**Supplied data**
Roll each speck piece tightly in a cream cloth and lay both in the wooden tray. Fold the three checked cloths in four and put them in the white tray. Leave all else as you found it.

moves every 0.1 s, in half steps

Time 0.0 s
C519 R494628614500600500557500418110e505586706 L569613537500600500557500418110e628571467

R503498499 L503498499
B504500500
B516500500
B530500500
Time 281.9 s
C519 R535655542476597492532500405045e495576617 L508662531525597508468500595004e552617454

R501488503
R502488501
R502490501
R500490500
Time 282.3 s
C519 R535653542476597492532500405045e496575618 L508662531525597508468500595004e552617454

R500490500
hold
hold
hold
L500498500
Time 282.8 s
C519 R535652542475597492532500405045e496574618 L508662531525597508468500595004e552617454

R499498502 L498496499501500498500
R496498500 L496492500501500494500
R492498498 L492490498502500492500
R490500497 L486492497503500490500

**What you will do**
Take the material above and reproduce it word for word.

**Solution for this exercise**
Roll each speck piece tightly in a cream cloth and lay both in the wooden tray. Fold the three checked cloths in four and put them in the white tray. Leave all else as you found it.

moves every 0.1 s, in half steps

Time 0.0 s
C519 R494628614500600500557500418110e505586706 L569613537500600500557500418110e628571467

R503498499 L503498499
B504500500
B516500500
B530500500
Time 281.9 s
C519 R535655542476597492532500405045e495576617 L508662531525597508468500595004e552617454

R501488503
R502488501
R502490501
R500490500
Time 282.3 s
C519 R535653542476597492532500405045e496575618 L508662531525597508468500595004e552617454

R500490500
hold
hold
hold
L500498500
Time 282.8 s
C519 R535652542475597492532500405045e496574618 L508662531525597508468500595004e552617454

R499498502 L498496499501500498500
R496498500 L496492500501500494500
R492498498 L492490498502500492500
R490500497 L486492497503500490500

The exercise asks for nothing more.